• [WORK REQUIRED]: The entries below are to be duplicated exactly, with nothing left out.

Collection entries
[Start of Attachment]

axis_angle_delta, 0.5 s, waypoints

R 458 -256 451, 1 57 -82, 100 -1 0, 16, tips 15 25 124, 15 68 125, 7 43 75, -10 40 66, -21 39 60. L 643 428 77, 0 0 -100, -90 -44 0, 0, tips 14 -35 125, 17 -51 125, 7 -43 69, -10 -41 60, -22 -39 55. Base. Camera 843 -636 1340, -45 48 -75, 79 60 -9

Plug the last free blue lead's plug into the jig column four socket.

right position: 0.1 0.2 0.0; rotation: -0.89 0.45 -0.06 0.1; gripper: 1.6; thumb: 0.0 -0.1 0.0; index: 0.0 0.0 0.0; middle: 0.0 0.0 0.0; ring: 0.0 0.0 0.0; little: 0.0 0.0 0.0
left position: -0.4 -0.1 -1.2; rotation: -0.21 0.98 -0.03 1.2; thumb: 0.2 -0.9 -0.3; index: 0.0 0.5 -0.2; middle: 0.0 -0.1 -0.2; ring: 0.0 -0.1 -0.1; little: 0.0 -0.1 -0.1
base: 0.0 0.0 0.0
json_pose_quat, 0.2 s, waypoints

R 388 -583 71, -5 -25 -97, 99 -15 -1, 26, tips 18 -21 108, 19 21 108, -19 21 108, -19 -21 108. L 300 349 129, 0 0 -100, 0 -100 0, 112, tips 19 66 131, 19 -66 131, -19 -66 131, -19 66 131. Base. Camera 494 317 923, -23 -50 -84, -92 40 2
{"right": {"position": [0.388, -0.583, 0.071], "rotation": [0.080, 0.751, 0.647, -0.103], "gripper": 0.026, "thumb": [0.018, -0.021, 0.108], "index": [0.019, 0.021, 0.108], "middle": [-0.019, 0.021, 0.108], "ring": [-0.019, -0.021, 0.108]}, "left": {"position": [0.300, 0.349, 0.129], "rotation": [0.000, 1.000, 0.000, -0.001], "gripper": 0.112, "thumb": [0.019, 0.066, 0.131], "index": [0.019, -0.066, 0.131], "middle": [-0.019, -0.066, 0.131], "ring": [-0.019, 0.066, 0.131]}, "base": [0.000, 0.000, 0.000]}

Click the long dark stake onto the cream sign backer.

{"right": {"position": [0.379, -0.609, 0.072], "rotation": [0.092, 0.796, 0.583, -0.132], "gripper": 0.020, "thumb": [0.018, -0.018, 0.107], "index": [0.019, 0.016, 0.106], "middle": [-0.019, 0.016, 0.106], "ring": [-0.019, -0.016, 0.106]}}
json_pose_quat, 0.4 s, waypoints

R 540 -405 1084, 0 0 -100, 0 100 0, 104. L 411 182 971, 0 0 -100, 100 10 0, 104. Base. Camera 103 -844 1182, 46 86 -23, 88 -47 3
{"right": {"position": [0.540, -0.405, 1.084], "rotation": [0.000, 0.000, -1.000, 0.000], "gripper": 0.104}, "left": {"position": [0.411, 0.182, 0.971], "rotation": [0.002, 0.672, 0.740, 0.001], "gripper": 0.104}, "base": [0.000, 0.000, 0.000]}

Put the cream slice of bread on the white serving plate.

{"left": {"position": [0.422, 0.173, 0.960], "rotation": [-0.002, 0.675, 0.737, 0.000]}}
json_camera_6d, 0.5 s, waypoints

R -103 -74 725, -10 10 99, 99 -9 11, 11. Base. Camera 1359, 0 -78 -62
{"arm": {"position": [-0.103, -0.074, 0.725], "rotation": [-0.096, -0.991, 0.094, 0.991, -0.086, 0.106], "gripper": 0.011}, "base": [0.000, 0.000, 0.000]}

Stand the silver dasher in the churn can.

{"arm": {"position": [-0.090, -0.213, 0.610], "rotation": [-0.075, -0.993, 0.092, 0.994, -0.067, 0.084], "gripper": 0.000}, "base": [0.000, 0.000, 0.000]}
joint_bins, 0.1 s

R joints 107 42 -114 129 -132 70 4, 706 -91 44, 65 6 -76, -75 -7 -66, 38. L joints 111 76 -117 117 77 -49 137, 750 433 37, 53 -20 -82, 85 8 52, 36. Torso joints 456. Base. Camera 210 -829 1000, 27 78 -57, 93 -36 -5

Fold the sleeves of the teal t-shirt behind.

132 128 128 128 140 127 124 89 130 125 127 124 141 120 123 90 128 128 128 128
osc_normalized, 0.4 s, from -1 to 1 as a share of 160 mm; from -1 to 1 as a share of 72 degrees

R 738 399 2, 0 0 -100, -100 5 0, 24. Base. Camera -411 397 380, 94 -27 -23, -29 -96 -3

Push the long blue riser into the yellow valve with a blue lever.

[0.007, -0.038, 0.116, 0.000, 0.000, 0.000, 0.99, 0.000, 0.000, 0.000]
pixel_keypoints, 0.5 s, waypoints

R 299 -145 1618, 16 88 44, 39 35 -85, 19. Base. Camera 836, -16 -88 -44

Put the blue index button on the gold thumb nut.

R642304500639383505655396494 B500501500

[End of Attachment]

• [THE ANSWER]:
axis_angle_delta, 0.5 s, waypoints

R 458 -256 451, 1 57 -82, 100 -1 0, 16, tips 15 25 124, 15 68 125, 7 43 75, -10 40 66, -21 39 60. L 643 428 77, 0 0 -100, -90 -44 0, 0, tips 14 -35 125, 17 -51 125, 7 -43 69, -10 -41 60, -22 -39 55. Base. Camera 843 -636 1340, -45 48 -75, 79 60 -9

Plug the last free blue lead's plug into the jig column four socket.

right position: 0.1 0.2 0.0; rotation: -0.89 0.45 -0.06 0.1; gripper: 1.6; thumb: 0.0 -0.1 0.0; index: 0.0 0.0 0.0; middle: 0.0 0.0 0.0; ring: 0.0 0.0 0.0; little: 0.0 0.0 0.0
left position: -0.4 -0.1 -1.2; rotation: -0.21 0.98 -0.03 1.2; thumb: 0.2 -0.9 -0.3; index: 0.0 0.5 -0.2; middle: 0.0 -0.1 -0.2; ring: 0.0 -0.1 -0.1; little: 0.0 -0.1 -0.1
base: 0.0 0.0 0.0
json_pose_quat, 0.2 s, waypoints

R 388 -583 71, -5 -25 -97, 99 -15 -1, 26, tips 18 -21 108, 19 21 108, -19 21 108, -19 -21 108. L 300 349 129, 0 0 -100, 0 -100 0, 112, tips 19 66 131, 19 -66 131, -19 -66 131, -19 66 131. Base. Camera 494 317 923, -23 -50 -84, -92 40 2
{"right": {"position": [0.388, -0.583, 0.071], "rotation": [0.080, 0.751, 0.647, -0.103], "gripper": 0.026, "thumb": [0.018, -0.021, 0.108], "index": [0.019, 0.021, 0.108], "middle": [-0.019, 0.021, 0.108], "ring": [-0.019, -0.021, 0.108]}, "left": {"position": [0.300, 0.349, 0.129], "rotation": [0.000, 1.000, 0.000, -0.001], "gripper": 0.112, "thumb": [0.019, 0.066, 0.131], "index": [0.019, -0.066, 0.131], "middle": [-0.019, -0.066, 0.131], "ring": [-0.019, 0.066, 0.131]}, "base": [0.000, 0.000, 0.000]}

Click the long dark stake onto the cream sign backer.

{"right": {"position": [0.379, -0.609, 0.072], "rotation": [0.092, 0.796, 0.583, -0.132], "gripper": 0.020, "thumb": [0.018, -0.018, 0.107], "index": [0.019, 0.016, 0.106], "middle": [-0.019, 0.016, 0.106], "ring": [-0.019, -0.016, 0.106]}}
json_pose_quat, 0.4 s, waypoints

R 540 -405 1084, 0 0 -100, 0 100 0, 104. L 411 182 971, 0 0 -100, 100 10 0, 104. Base. Camera 103 -844 1182, 46 86 -23, 88 -47 3
{"right": {"position": [0.540, -0.405, 1.084], "rotation": [0.000, 0.000, -1.000, 0.000], "gripper": 0.104}, "left": {"position": [0.411, 0.182, 0.971], "rotation": [0.002, 0.672, 0.740, 0.001], "gripper": 0.104}, "base": [0.000, 0.000, 0.000]}

Put the cream slice of bread on the white serving plate.

{"left": {"position": [0.422, 0.173, 0.960], "rotation": [-0.002, 0.675, 0.737, 0.000]}}
json_camera_6d, 0.5 s, waypoints

R -103 -74 725, -10 10 99, 99 -9 11, 11. Base. Camera 1359, 0 -78 -62
{"arm": {"position": [-0.103, -0.074, 0.725], "rotation": [-0.096, -0.991, 0.094, 0.991, -0.086, 0.106], "gripper": 0.011}, "base": [0.000, 0.000, 0.000]}

Stand the silver dasher in the churn can.

{"arm": {"position": [-0.090, -0.213, 0.610], "rotation": [-0.075, -0.993, 0.092, 0.994, -0.067, 0.084], "gripper": 0.000}, "base": [0.000, 0.000, 0.000]}
joint_bins, 0.1 s

R joints 107 42 -114 129 -132 70 4, 706 -91 44, 65 6 -76, -75 -7 -66, 38. L joints 111 76 -117 117 77 -49 137, 750 433 37, 53 -20 -82, 85 8 52, 36. Torso joints 456. Base. Camera 210 -829 1000, 27 78 -57, 93 -36 -5

Fold the sleeves of the teal t-shirt behind.

132 128 128 128 140 127 124 89 130 125 127 124 141 120 123 90 128 128 128 128
osc_normalized, 0.4 s, from -1 to 1 as a share of 160 mm; from -1 to 1 as a share of 72 degrees

R 738 399 2, 0 0 -100, -100 5 0, 24. Base. Camera -411 397 380, 94 -27 -23, -29 -96 -3

Push the long blue riser into the yellow valve with a blue lever.

[0.007, -0.038, 0.116, 0.000, 0.000, 0.000, 0.99, 0.000, 0.000, 0.000]
pixel_keypoints, 0.5 s, waypoints

R 299 -145 1618, 16 88 44, 39 35 -85, 19. Base. Camera 836, -16 -88 -44

Put the blue index button on the gold thumb nut.

R642304500639383505655396494 B500501500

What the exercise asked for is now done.